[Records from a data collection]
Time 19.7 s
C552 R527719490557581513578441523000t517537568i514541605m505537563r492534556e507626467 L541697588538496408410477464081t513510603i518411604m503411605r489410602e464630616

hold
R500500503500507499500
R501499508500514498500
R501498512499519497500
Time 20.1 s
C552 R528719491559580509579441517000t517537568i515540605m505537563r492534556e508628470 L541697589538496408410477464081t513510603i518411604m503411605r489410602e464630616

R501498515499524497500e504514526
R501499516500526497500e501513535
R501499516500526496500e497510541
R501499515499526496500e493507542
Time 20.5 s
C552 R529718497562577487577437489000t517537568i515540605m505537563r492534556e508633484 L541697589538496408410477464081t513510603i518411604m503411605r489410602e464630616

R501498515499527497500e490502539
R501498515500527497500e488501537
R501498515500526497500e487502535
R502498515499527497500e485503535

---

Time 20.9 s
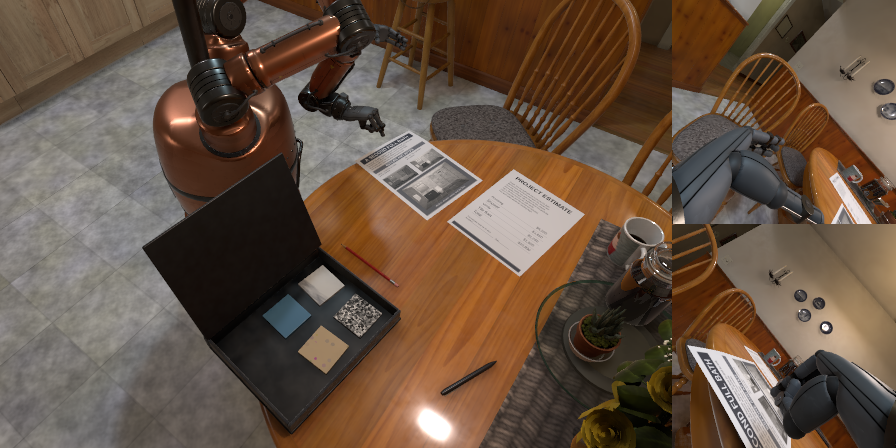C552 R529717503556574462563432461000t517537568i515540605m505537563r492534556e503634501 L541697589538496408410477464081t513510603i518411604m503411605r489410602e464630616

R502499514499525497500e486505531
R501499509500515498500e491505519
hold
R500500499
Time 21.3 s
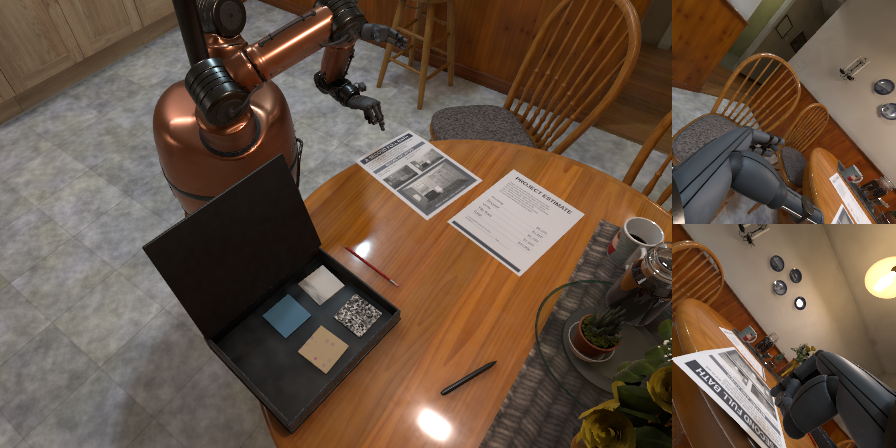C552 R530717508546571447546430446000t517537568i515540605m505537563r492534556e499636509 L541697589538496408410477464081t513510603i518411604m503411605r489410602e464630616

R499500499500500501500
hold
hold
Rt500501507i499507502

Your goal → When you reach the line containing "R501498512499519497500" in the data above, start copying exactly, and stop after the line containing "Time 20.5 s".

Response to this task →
R501498512499519497500
Time 20.1 s
C552 R528719491559580509579441517000t517537568i515540605m505537563r492534556e508628470 L541697589538496408410477464081t513510603i518411604m503411605r489410602e464630616

R501498515499524497500e504514526
R501499516500526497500e501513535
R501499516500526496500e497510541
R501499515499526496500e493507542
Time 20.5 s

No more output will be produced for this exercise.